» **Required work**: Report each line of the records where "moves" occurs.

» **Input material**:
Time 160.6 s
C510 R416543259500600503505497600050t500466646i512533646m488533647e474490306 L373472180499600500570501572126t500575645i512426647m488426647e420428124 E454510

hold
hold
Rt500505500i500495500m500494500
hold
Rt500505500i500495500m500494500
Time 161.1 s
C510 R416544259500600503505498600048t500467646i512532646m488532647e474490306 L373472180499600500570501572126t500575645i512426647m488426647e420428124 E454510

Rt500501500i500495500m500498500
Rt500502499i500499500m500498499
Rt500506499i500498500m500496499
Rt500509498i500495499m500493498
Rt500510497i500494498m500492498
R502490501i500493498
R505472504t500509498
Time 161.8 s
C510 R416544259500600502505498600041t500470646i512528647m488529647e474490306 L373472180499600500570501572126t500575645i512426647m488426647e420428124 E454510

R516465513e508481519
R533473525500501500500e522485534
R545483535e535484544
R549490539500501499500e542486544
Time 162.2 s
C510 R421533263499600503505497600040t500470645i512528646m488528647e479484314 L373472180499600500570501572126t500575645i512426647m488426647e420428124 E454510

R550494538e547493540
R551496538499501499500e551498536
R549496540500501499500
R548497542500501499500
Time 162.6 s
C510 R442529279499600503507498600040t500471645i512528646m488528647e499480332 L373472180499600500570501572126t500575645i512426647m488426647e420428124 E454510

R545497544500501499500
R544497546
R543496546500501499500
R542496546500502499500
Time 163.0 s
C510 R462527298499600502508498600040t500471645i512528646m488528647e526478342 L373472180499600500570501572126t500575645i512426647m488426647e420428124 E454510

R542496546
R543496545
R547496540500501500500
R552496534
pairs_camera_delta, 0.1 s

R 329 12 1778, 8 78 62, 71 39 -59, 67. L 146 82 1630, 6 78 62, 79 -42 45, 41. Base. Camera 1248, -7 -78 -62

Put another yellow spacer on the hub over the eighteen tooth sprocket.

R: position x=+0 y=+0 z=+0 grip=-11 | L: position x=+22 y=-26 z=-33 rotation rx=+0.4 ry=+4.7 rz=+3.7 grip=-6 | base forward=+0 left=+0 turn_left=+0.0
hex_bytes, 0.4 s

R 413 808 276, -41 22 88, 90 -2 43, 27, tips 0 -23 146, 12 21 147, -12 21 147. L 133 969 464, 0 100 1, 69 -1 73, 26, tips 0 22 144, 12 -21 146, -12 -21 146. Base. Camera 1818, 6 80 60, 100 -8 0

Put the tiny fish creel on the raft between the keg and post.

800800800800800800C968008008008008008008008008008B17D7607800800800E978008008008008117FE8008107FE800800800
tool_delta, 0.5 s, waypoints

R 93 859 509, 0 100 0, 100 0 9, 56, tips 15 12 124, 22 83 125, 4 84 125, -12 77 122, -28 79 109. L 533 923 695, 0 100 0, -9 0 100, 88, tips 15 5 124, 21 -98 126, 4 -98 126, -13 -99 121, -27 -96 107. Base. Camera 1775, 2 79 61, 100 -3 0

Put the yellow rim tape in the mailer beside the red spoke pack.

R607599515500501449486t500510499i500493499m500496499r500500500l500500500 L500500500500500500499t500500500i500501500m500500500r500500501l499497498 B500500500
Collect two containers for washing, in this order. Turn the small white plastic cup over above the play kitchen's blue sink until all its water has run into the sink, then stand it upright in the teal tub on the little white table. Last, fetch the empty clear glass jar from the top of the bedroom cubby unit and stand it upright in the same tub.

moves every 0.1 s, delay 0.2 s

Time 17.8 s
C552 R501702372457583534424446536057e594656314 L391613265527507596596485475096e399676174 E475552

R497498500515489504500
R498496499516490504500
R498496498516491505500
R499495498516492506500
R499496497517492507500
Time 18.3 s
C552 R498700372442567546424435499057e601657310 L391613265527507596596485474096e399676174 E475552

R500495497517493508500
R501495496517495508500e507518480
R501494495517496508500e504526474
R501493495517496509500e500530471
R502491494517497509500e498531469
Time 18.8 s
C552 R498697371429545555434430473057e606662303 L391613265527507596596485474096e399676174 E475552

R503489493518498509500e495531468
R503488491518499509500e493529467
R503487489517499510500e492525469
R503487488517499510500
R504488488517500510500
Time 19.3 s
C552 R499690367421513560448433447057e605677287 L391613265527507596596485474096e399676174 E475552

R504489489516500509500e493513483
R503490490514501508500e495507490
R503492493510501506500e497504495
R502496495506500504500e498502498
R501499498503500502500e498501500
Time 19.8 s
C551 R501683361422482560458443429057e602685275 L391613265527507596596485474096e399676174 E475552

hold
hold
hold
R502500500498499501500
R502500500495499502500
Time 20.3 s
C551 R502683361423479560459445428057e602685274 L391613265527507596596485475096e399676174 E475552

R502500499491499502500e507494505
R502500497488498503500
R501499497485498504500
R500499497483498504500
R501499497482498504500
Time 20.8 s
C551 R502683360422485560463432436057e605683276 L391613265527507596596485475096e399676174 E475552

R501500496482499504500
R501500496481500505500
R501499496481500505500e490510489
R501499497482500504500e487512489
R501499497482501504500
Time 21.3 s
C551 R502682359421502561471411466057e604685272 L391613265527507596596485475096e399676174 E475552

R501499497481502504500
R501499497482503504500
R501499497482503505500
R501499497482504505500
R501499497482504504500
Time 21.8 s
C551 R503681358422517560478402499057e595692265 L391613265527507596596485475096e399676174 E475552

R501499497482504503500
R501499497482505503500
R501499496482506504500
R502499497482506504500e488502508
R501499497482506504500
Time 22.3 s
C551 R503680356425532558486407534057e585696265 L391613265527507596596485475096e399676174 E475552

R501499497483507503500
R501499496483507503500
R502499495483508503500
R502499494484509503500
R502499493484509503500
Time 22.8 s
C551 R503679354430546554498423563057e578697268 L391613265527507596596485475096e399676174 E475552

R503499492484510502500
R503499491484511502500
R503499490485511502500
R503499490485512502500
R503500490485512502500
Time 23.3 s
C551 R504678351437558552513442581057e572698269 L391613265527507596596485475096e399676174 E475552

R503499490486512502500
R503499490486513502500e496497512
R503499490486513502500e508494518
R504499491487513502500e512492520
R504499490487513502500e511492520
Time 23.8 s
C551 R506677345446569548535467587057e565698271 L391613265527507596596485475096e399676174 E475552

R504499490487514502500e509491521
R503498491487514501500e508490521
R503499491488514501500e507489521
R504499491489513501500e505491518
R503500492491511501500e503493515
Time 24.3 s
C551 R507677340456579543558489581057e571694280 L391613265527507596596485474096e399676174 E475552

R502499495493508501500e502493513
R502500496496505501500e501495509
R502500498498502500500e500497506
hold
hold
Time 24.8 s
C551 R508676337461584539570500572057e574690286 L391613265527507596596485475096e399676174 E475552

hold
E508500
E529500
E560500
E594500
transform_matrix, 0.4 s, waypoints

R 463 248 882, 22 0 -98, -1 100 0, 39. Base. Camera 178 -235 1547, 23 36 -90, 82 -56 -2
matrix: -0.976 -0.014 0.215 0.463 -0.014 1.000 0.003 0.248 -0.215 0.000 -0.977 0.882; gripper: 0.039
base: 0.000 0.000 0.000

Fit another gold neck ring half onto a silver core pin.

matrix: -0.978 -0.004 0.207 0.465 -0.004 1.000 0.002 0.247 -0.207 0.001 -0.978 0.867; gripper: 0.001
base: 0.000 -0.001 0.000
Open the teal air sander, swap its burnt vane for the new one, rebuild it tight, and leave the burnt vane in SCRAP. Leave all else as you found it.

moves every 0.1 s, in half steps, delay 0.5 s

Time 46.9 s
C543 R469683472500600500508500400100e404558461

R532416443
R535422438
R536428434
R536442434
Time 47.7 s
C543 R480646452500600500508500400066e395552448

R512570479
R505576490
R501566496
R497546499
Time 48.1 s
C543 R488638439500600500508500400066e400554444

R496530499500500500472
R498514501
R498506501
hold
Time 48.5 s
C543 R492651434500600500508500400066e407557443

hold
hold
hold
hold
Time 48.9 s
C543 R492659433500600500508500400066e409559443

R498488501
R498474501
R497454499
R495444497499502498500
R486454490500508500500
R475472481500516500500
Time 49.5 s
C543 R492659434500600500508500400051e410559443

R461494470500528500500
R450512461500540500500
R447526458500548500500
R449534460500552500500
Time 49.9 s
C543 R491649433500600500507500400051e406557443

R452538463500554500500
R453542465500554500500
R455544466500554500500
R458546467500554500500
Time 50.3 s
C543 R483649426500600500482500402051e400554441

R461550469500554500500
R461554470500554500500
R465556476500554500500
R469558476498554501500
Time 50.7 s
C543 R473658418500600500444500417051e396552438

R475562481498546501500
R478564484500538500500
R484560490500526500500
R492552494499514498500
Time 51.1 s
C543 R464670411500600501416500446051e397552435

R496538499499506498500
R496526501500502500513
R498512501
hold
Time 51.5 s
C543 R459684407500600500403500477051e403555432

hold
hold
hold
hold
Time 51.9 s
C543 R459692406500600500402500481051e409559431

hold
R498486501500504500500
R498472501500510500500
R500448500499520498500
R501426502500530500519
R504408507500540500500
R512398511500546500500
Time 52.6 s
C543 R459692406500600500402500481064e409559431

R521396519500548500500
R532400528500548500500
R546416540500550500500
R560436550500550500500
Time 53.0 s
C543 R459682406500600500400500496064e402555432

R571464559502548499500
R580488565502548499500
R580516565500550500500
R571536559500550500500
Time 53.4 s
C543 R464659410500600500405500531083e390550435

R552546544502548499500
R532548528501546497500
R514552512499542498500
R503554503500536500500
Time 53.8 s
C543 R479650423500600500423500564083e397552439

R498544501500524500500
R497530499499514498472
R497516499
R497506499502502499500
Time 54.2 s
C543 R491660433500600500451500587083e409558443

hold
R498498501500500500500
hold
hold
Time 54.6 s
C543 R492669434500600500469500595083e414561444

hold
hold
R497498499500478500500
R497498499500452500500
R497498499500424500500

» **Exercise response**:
moves every 0.1 s, delay 0.2 s
moves every 0.1 s, in half steps, delay 0.5 s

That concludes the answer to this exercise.